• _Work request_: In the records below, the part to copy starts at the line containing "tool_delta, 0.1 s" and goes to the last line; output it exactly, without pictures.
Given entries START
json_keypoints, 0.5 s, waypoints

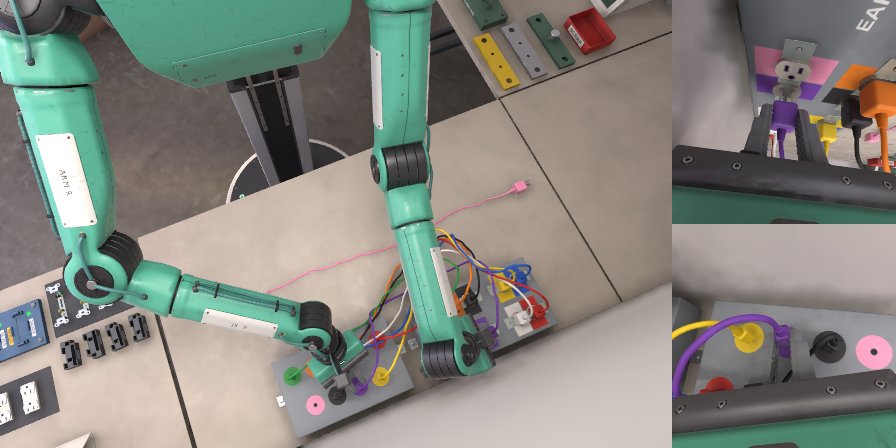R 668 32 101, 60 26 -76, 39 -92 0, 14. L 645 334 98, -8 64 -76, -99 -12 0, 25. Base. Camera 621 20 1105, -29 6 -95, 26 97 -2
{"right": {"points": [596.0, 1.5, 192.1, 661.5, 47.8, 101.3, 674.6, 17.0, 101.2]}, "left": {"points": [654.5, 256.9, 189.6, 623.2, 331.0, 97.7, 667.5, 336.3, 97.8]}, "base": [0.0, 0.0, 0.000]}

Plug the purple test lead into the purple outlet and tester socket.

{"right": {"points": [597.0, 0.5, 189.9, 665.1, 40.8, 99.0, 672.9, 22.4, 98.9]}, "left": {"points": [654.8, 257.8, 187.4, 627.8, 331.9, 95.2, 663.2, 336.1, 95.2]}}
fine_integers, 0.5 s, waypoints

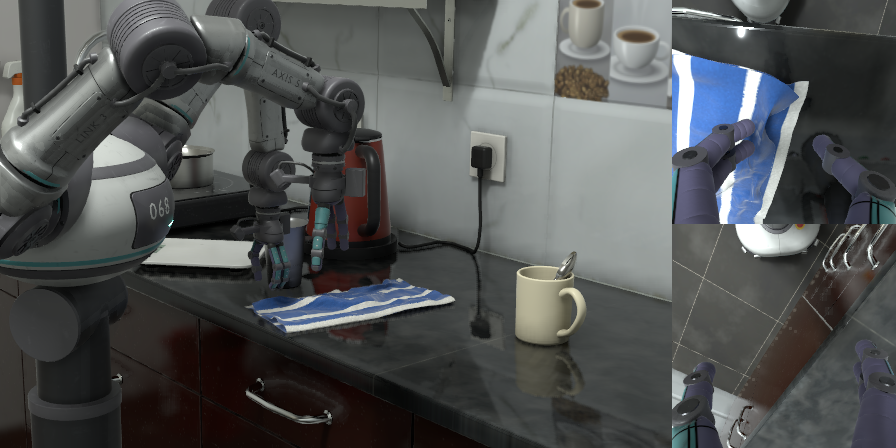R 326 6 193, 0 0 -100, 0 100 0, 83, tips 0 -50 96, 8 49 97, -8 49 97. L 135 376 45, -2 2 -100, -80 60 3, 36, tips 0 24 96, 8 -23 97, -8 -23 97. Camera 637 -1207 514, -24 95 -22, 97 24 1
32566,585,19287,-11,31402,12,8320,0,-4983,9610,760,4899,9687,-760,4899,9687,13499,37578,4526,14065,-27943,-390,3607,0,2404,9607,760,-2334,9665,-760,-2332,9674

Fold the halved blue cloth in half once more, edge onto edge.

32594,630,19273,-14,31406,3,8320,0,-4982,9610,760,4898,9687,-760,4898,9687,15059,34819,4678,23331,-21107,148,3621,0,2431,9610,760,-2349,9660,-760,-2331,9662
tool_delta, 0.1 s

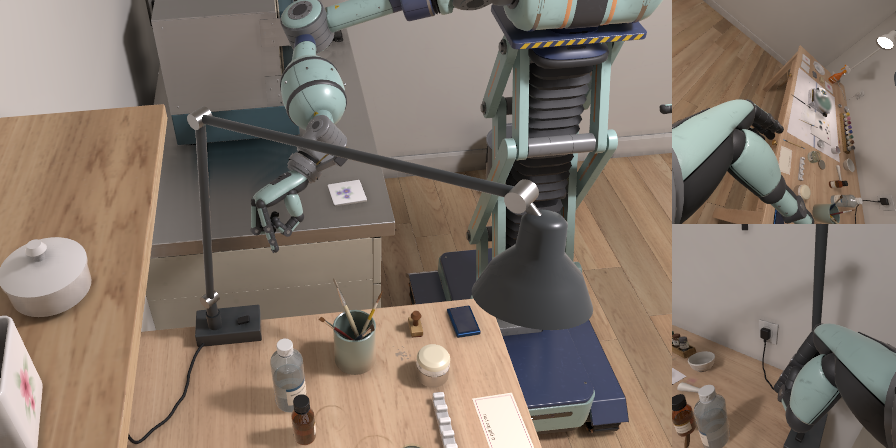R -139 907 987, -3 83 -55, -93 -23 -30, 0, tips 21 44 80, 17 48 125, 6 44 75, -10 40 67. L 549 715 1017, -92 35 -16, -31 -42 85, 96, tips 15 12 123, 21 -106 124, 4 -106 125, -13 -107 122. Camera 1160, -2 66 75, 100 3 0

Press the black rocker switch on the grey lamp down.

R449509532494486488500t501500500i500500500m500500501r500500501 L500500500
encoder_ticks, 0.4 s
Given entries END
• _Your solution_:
tool_delta, 0.1 s

R -139 907 987, -3 83 -55, -93 -23 -30, 0, tips 21 44 80, 17 48 125, 6 44 75, -10 40 67. L 549 715 1017, -92 35 -16, -31 -42 85, 96, tips 15 12 123, 21 -106 124, 4 -106 125, -13 -107 122. Camera 1160, -2 66 75, 100 3 0

Press the black rocker switch on the grey lamp down.

R449509532494486488500t501500500i500500500m500500501r500500501 L500500500
encoder_ticks, 0.4 s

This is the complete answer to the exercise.